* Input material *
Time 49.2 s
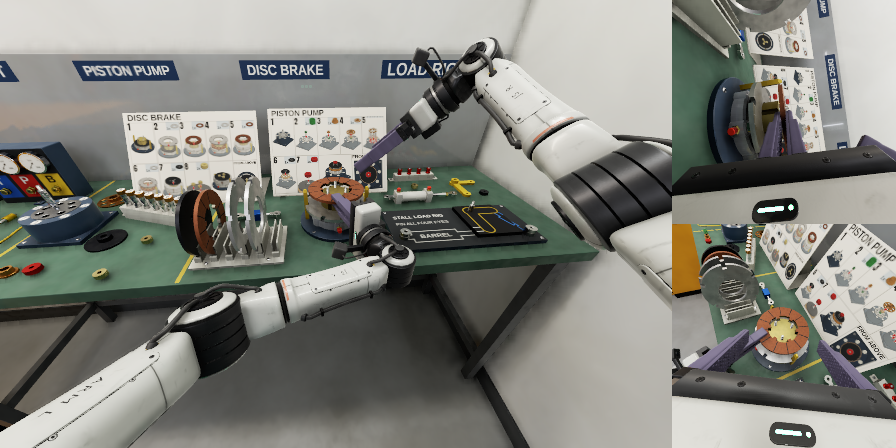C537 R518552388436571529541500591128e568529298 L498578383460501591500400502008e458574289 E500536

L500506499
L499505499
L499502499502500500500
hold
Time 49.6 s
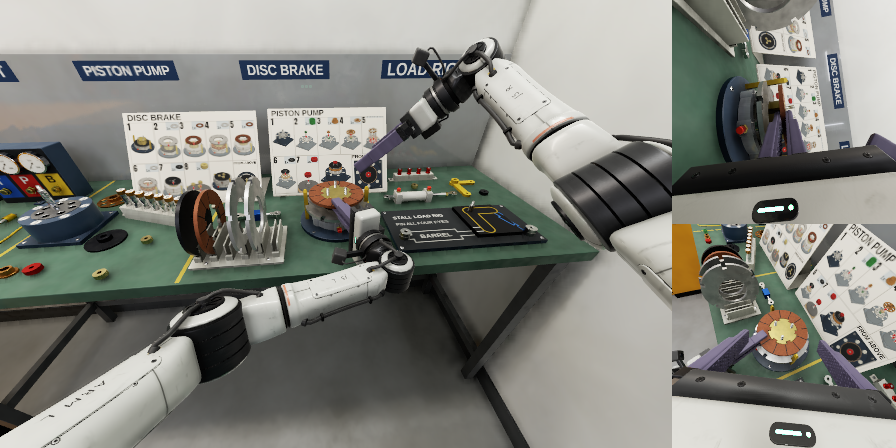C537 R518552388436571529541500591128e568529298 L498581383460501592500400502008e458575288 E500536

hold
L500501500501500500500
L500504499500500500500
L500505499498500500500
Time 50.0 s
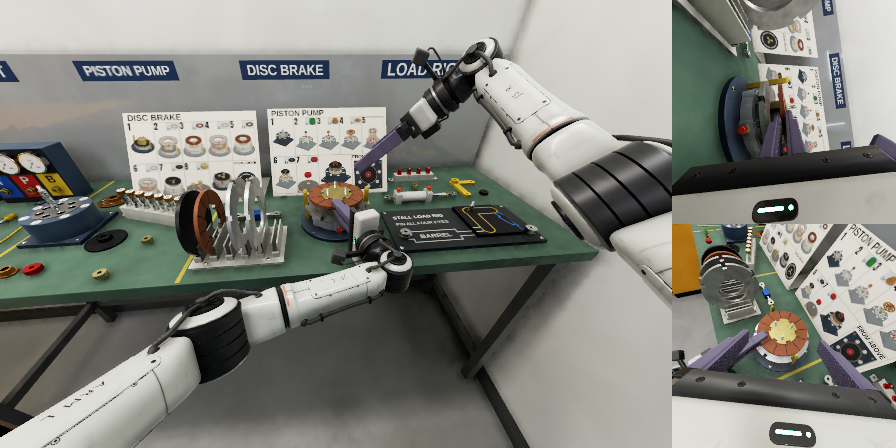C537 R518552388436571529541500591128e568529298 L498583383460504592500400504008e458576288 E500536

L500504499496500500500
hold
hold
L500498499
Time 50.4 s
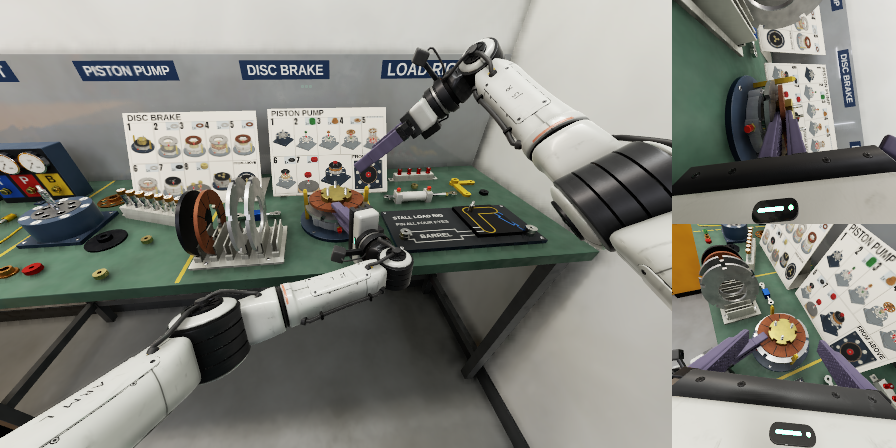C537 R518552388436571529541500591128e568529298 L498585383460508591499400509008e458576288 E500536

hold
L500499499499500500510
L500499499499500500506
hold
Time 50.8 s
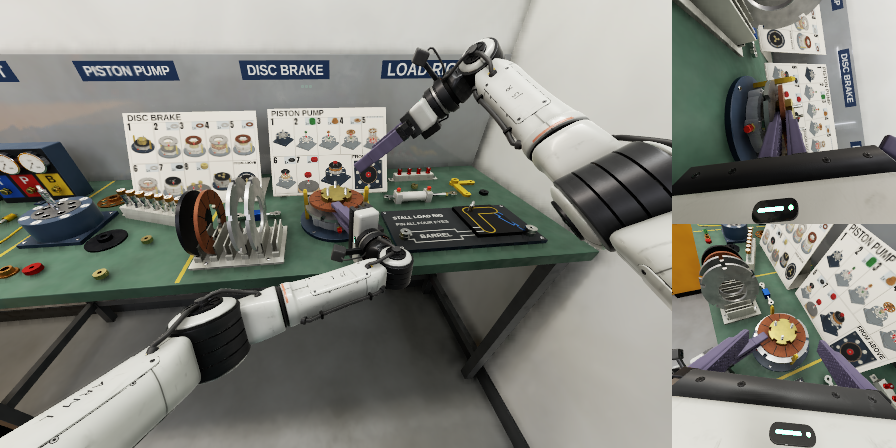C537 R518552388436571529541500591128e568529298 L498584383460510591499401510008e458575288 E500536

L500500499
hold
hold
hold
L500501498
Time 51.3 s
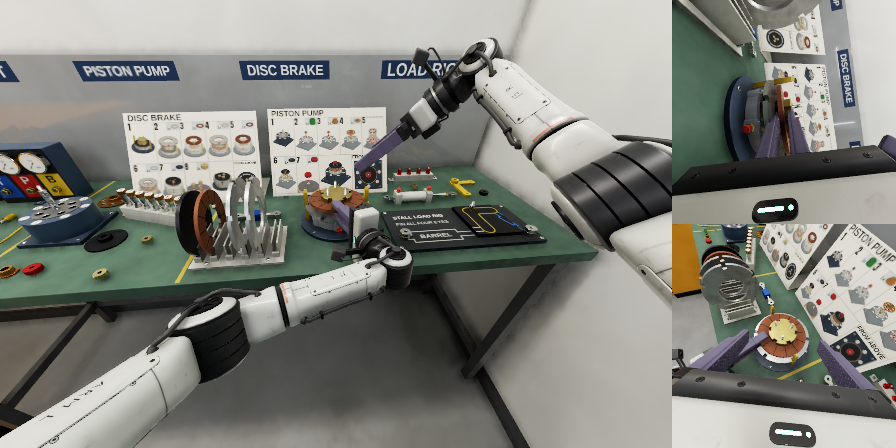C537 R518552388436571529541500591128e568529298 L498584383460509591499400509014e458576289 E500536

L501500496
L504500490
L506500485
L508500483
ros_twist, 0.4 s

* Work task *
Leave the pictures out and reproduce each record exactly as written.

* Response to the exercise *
Time 49.2 s
C537 R518552388436571529541500591128e568529298 L498578383460501591500400502008e458574289 E500536

L500506499
L499505499
L499502499502500500500
hold
Time 49.6 s
C537 R518552388436571529541500591128e568529298 L498581383460501592500400502008e458575288 E500536

hold
L500501500501500500500
L500504499500500500500
L500505499498500500500
Time 50.0 s
C537 R518552388436571529541500591128e568529298 L498583383460504592500400504008e458576288 E500536

L500504499496500500500
hold
hold
L500498499
Time 50.4 s
C537 R518552388436571529541500591128e568529298 L498585383460508591499400509008e458576288 E500536

hold
L500499499499500500510
L500499499499500500506
hold
Time 50.8 s
C537 R518552388436571529541500591128e568529298 L498584383460510591499401510008e458575288 E500536

L500500499
hold
hold
hold
L500501498
Time 51.3 s
C537 R518552388436571529541500591128e568529298 L498584383460509591499400509014e458576289 E500536

L501500496
L504500490
L506500485
L508500483
ros_twist, 0.4 s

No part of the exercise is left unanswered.